African Americans are often discriminated against on the basis of their race (Lewis & Van Dyke 2018; Steers et al., 2019; Utsey et al., 2000). While discrimination, and especially racial discrimination, is correlated with a host of negative mental and physical health outcomes for men and women alike (Krieger & Sidney, 1996; Utsey et al., 2000), African American women are especially disadvantaged by the combining effects of both sexism and racism, or gendered racism (Crenshaw 1989; Lewis & Van Dyke 2018; Moody & Lewis 2019). Research suggests that certain tendencies, such as not asking for help and not showing vulnerability, which women are socialized into embracing as part of the Strong Black Woman (SBW) schema (Abrams et al., 2014; Moody & Lewis, 2019), can be particularly harmful for women’s mental and physical health (Moody & Lewis, 2019). The socialization process(es) that African American women go through, which lead to both external and internal expectations of them, particularly in terms of strength, may lead them to be hesitant to turn to others in times of pain, fear, and distress, and hesitant to express anger (Abrams et al., 2014; Moody & Lewis, 2019). Thus, we acknowledge that our expectations for women regarding talking about and getting angry about experiences with discrimination could go either way, given the SBW schema.
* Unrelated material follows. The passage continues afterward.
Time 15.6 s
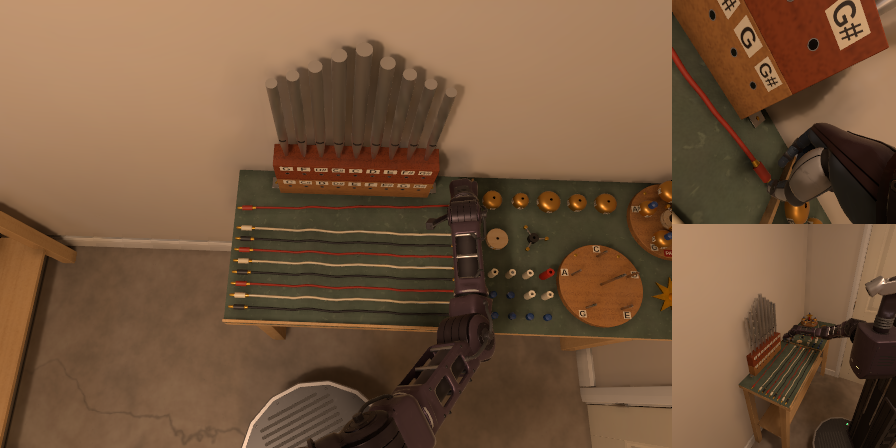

With that said, both men and women face pressure to appear strong. Regardless of gender, African Americans may not seek mental health services due to, inter alia, the stigma associated with it and/or the belief that “mental health problems can resolve on their own” (Ward et al., 2013, p. 3; Williams et al., 2007). The inclination to avoid seeking treatment, regardless the reason why, may put both men and women at greater risk for negative mental and physical health outcomes, especially when coupled with experiences of discrimination. However, one coping strategy that both men and women may rely on is turning to their faith, whether by praying or attending church services (Steers et al., 2019; Ward et al., 2013). While African Americans, in comparison to other racial and ethnic groups, tend to be more religious (Chatters et al., 2008; Ellison & Taylor, 1996; Steers et al., 2019), some research suggests that women are more likely to embrace religious coping and pray than men (Chatters et al., 2008; Ellison & Taylor, 1996). Research also shows that men and women report different types of discrimination (Kwate & Goodman, 2015; Lewis & Van Dyke, 2018), and may use different coping strategies (Utsey et al., 2000). While both men and women may prefer avoidance coping (Krieger & Sidney, 1996; Utsey et al., 2000), women may be more likely to seek social support than men (Utsey et al., 2000). This may be because of women’s religiosity and religious involvement; religious institutions provide strong social networks (Ellison & Taylor, 1996), and given that women engage in religious coping and pray more than men (Chatters et al., 2008; Ellison & Taylor, 1996), the two reactions (praying and talking to someone/seeking social support) may be connected.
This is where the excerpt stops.